Henry F. Wilson A B E , Peter A. Raymond A , James E. Saiers A , William V. Sobczak C and Na Xu A D
+ Author Affiliations
- Author Affiliations

A School of Forestry and Environmental Studies, Yale University, 195 Prospect Street, New Haven, CT 06511, USA.

B Brandon Research Center, Agriculture and Agri-Food Canada, 2701 Grand Valley Road, Brandon, MB, R7A 5Y3, Canada.

C Biology Department, Holy Cross College, 1 College Street, Worcester, MA 01610, USA.

D Risk Management Solutions, 7575 Gateway Boulevarde, Newark, CA 94560, USA.

E Corresponding author. Email: henry.wilson@agr.gc.ca

Marine and Freshwater Research 67(9) 1279-1292 https://doi.org/10.1071/MF15286
Submitted: 30 July 2015  Accepted: 15 November 2015   Published: 11 February 2016

Abstract

Understanding the processes controlling the transfer of organic matter from terrestrial to aquatic ecosystems is of fundamental importance for the aquatic sciences. Over the course of a full year, fluorescence, absorbance and bioavailability of dissolved organic matter (DOM) were characterised in Bigelow Brook, a forested headwater stream in Massachusetts, USA. Parallel factor analysis (PARAFAC) identified a four-component model to describe observed DOM fluorescence (C1–C4). Component C2 exhibited the characteristics of a more humic-like fluorophore, with a potentially more reduced redox state and increased with discharge, whereas more fulvic-like (C1) and protein-like (C3, C4) fluorophores decreased. Under both dark and light-exposed conditions, percentage bioavailable dissolved organic carbon (%BDOC) increased with discharge (R2 = 0.37 and R2 = 0.56). C2 and specific absorptivity (SUVA) were reduced following BDOC incubations, whereas C1, C3 and C4 increased.

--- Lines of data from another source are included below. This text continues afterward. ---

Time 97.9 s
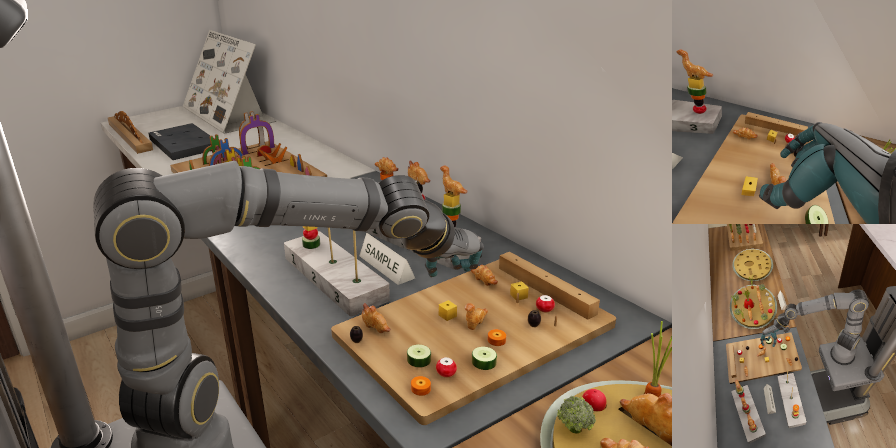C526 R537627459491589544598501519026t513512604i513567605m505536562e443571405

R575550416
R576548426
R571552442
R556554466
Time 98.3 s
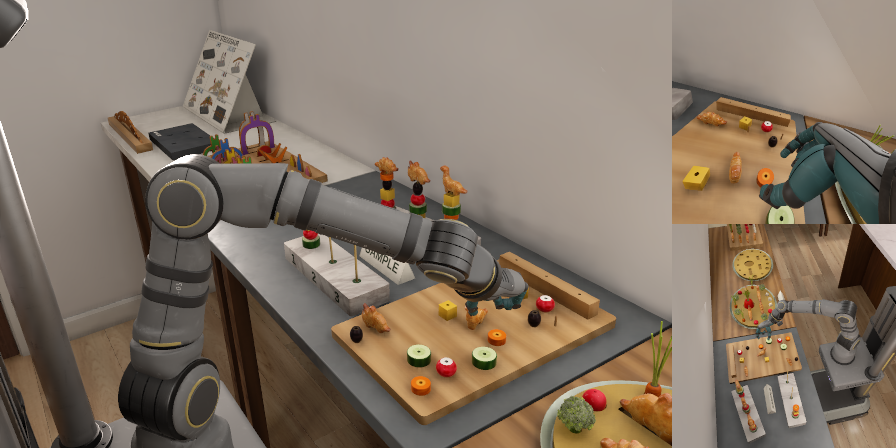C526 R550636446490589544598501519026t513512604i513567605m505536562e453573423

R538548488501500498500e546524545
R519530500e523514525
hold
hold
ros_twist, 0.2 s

These changes to DOM characteristics with increasing discharge were observed under both baseflow and stormflow conditions, indicating that with rising watertable, loading from a large riparian or hyporheic pool of organic matter is likely occurring. Other headwater streams, where loading is controlled by hillslope processes, are likely to exhibit a similar pattern of increasing export of more humic and bioavailable DOM during hydrologic events.

Additional keywords: hydrologic events, hydrology, secondary production, stream ecology.